The black female lead singer of what was billed as "The Karen Davis Project" was definitely not Karen Davis, unless she put on about 150 pounds and aged 30 years overnight. This lady, whoever she was put on absolutely NO show and stood motionless and expressionless throughout the band's lackluster performance. The fact that this woman was so boring was made even worse by a live video feed that plastered her dead-like face on several giant video screens around the ballroom. The female singer wasn't the only problem, the band was cheesy and generic and they made desperate attempts at performing some modern hits when it was clear that they were far too old to pull those songs off (average age of the band members was around 55 years old). There's nothing cool or "hip" about a 55 year old guy playing a little toy looking keyboard with two fingers attempting to recreate a Lady Gaga song - then add the dead looking female singer (not moving at all) trying to sing the song. This band was a train wreck. Another band came on after this band - they were called Four Fried Chickens and a Coke - but pretty much the minute they took the stage the crowd was leaving the event. The Snow Ball has been using the same tired old entertainment for years and many of the attendees left as soon as they got a look at the band.

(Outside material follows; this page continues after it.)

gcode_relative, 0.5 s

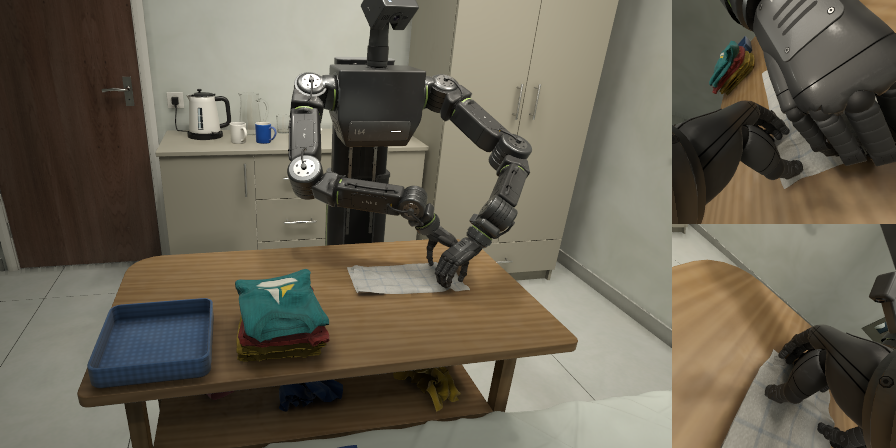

The attendees of the Snow Ball by Kansas Catholic Charities obviously represent the "old money" in Kansas City and we interviewed a few of them as they were exiting the event. Some actually walked by with their noses in the air and wouldn't acknowledge us at all, while others gave generic answers to our questions while staring coldly ahead, never making eye contact. I suppose that paying money to attend an event like Snow Ball counts for their "kindness" contribution to Kansas City, and they can pretty much go back to acting like stuck up royalty when it's over. The Catholic Charities as an organization may not be racist, but isn't it odd that in a room full of 1500 people in Kansas City we were hard pressed to find more than three or four minorities? Hmmmm....

Snow Ball - yep, that's what it was alright.

Catholic Charities is a great organization that helps out thousands of children in need, and we actually donate to their charity each year, but the Snow Ball just seemed a little over the top - almost as if the entire neighborhood of Hallbrook (which is where we live also) showed up to attend. I suppose in hindsight, not many minorities could afford to pay the ticket price to get in to Snow Ball, except maybe the Chiefs players.